What Ho!

Resigned, you wave your hand carelessly. "Oh, go ahead, what is this beastly plan?"

"Cunning plan, Petey old shoe, cunning. That's the operative word. Now look here, have you noticed that old MacGillicuddy is mad about begonias?"

"Well, Cuddy had mentioned he was up here to peruse the herbs, as it were."

"Peruse isn't the half of it, he is positively flower obsessed. Lord knows I have to listen to lecture after lecture on the fine points of leaf structure." He quakes visibly, the poor lout.

Fatty continues, "Now then, as you may have heard, he is up here to see what amounts to the Hope Diamond of all begonias, the rare African Begonia, which that Burton-on-Trent character has plucked off the darkest shores of the Nile. For some ungodly reason, Sir Robert has seen fit to plop this bloom down in Ghastley's personal greenhouse."

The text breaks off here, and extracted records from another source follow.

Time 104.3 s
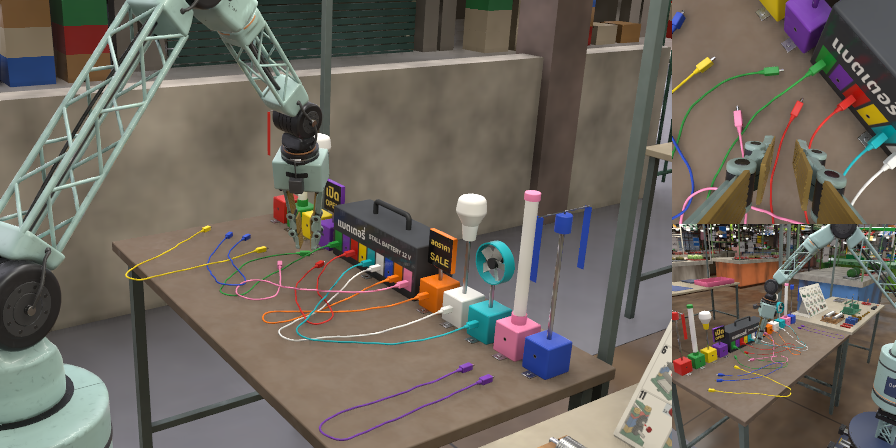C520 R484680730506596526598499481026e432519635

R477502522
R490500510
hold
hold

"I was wondering what Sir Bob was doing prancing around here, instead of lurking in his proper jungle habitat."

"Quite. He certainly isn't here to regal the dinner guests with his accounts of flesh gnawing jungle beetles.

"Anyway, Pop MacGillicuddy wants that plant more than a new tax sheltered dog food mill, and he's willing to do anything to get it. But Ghastley won't give it up for love or money."

The mental alarum goes off. "You aren't suggesting other means are you?"

It's Fatty's turn to wave carelessly "Oh, really, what's a little theft among collectors? I hear art mavins do it all the time with portraits. As long as it stays in the hobby, as it were, it's laughed off as good boyish fun."

You remain unconvinced, but are a dutiful conversationalist. You provide the conversational prod. "So you then bestow it on MacG?"

"Bingo! Winning his heart over, while demonstrating that while I might not be willing to engage in the marginally criminal behavior of trade, honourable manly activities are meat and drink for the Fenwicks!"

"Honourable manly activities such as purloining a plant?"

He rolls his eyes "Petey, I already explained to you that it's no big deal. Anyway, once Winifred has seen how much I'm willing to risk for her, she'll fall into my arms like gravy pouring over a juicy roast."

Fatty's metaphors make your stomach growl, and you think of elevenses. Pulling your mind away from the ensuing crumpets for a moment, you ask the obvious.